The MAO is a ceiling on what you should pay for an investment property. It is not a recommendation to offer exactly that number — it is the point above which the deal stops making financial sense.

The logic behind it is straightforward. When you flip a house, your profit is not determined by the sale price alone. It is determined by the gap between what you paid for everything (purchase + renovations + carrying costs + closing costs) and what you sold it for. The MAO formula works backwards from your target sale price to figure out the maximum purchase price that still leaves that gap wide enough to be worth the risk.

Used correctly, the MAO formula turns deal evaluation from a gut feeling into a repeatable discipline. It is the same math that every professional fix and flip investor — from individual flippers to large institutional buyers — runs on every property before making an offer.


Step 1 — Find Your ARV (After Repair Value)

The MAO formula starts with ARV: the estimated market value of the property after all planned renovations are complete.

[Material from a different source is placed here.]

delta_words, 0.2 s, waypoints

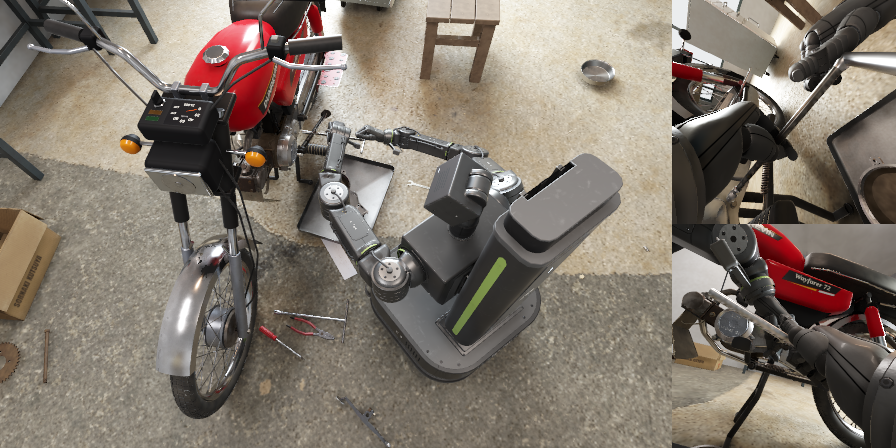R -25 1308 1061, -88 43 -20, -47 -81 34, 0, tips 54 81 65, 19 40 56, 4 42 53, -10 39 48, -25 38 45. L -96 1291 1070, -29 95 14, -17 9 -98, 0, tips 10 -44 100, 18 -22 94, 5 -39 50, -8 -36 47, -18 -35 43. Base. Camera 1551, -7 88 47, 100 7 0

Your MAO is only as good as your ARV estimate. If you get the ARV wrong, the rest of the math is built on a shaky foundation.

How to find ARV

ARV is determined by pulling comparable sales — properties similar to your subject property that have sold recently, in the same neighborhood, after similar renovations. The strongest comps share these characteristics:

  • Location: Within 0.5–1 mile in urban or suburban markets; within 1–3 miles in rural markets

  • Size: Within 20% of your subject property's square footage

  • Bedroom and bathroom count: Same or within one bedroom

  • Condition: Fully renovated (not distressed or mid-renovation)

  • Age: Sold within the past 90 days; 180 days maximum in slow markets

Use at least three comps. If the comps cluster tightly (for example, three sales between $245,000 and $255,000), you have a reliable ARV range. If they're spread wide, go deeper — pull more data, talk to a local agent, or use a tool that aggregates MLS data for that zip code.


PRO TIPS

The Simple Deals platform gives you access to comps and market data across 30,000+ zip codes. Once you're signed up, you can pull ARV estimates and neighborhood heat maps for any address before you ever step inside the property.

One common mistake: using active listings as comps instead of closed sales. A property listed at $280,000 is not a comp. A property that sold at $267,000 last month is. Listings reflect hope; closed sales reflect reality.


Step 2 — Apply the MAO Formula

Once you have a reliable ARV estimate, the basic MAO formula is:


THE MAO FORMULA

MAO = (ARV × 70%) − Estimated Repair Costs

Where ARV = After Repair Value and repair costs = the full cost to complete planned renovations


The 70% figure is the core of the formula. It means you are targeting a purchase price that is no more than 70% of what the property will be worth after renovation. That 30% buffer covers:

  • Your target profit margin (typically 10–15%)

  • Buying and selling closing costs (typically 6–9% combined)

  • Holding / carrying costs — loan interest, taxes, insurance, utilities (typically 3–6% depending on hold time)

  • A contingency buffer for unexpected renovation overruns

The 70% rule is not an arbitrary number. It was established through decades of real-world fix and flip experience as the threshold at which a well-executed project reliably produces a meaningful profit after all costs are paid — even when things go slightly wrong.


Worked Example With Real Numbers

Let's run through a complete MAO calculation on a realistic deal. Our subject property is a 3-bedroom, 2-bathroom single-family home in a mid-size Sun Belt market.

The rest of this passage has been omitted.